TAMPA — Before its December meeting, the Florida State Fair Authority got a two-hour training session on the duty to conduct the public's business in the open.
Apparently, the state attorney who gave the presentation on Florida's Sunshine Law didn't make the intended impression.
At the end of the meeting, Chairman Sandy MacKinnon told fellow board members he had been meeting with people who want to develop part of the 330-acre, publicly owned fairgrounds east of Tampa. He couldn't go into detail, he said, but mentioned a possible sports complex. Though it was a public meeting, he ended with an admonition: Don't share details.
"If there is such a thing as keeping it under our Stetson — for guys that ride horses, they know what that means there, I think," MacKinnon said, according to a transcript. "Don't go talking to the media or anything at this juncture because I think it would just … confuse the issue."
Word would finally leak in February about a prospective development that could include a baseball stadium if the Tampa Bay Rays decided to leave St. Petersburg.
MacKinnon's efforts to help the developer keep quiet about remaking the state fairgrounds suggests a disregard for the spirit, if not the letter, of the Sunshine Law, said one expert.
Fair Authority records show MacKinnon has been talking with the developer's representatives — including longtime friend and former Tampa Mayor Dick Greco — for more than a year. He has offered them guidance and steered them via e-mail to fellow board members "we can trust to stay mum," including a former publisher of the Tampa Tribune.
The e-mail of board contacts from MacKinnon to Greco and developer attorney David Mechanik is particularly troubling, said Barbara Petersen, head of Florida's First Amendment Foundation.

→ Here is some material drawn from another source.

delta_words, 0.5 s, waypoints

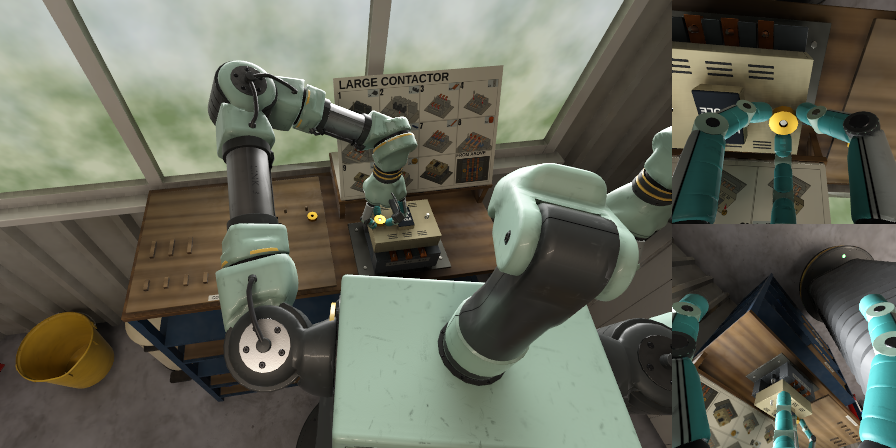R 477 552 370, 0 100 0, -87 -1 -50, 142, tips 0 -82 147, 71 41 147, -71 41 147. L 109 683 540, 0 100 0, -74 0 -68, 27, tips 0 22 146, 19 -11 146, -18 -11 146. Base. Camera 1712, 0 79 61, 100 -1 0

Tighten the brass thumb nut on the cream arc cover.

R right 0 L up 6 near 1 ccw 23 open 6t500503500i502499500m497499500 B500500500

In addition to offering the names of six board members who would keep quiet, it suggests they also could help deliver a favorable vote.
State law prohibits two or more members of the same governing board from discussing issues in private that are likely to come before them in their official duties. It also prohibits people serving as conduits between board members to achieve the same ends.
"We select these folks to represent our interests, and they don't want us to know what they're doing?" Petersen asked. "It's our resources. To try to shut us out of the process? I find that very disturbing."
MacKinnon said he wasn't trying to shut out the public. The development group will make its formal pitch during a Fair Authority board meeting Wednesday at the fairgrounds. The public will have opportunity to weigh in after that, he said.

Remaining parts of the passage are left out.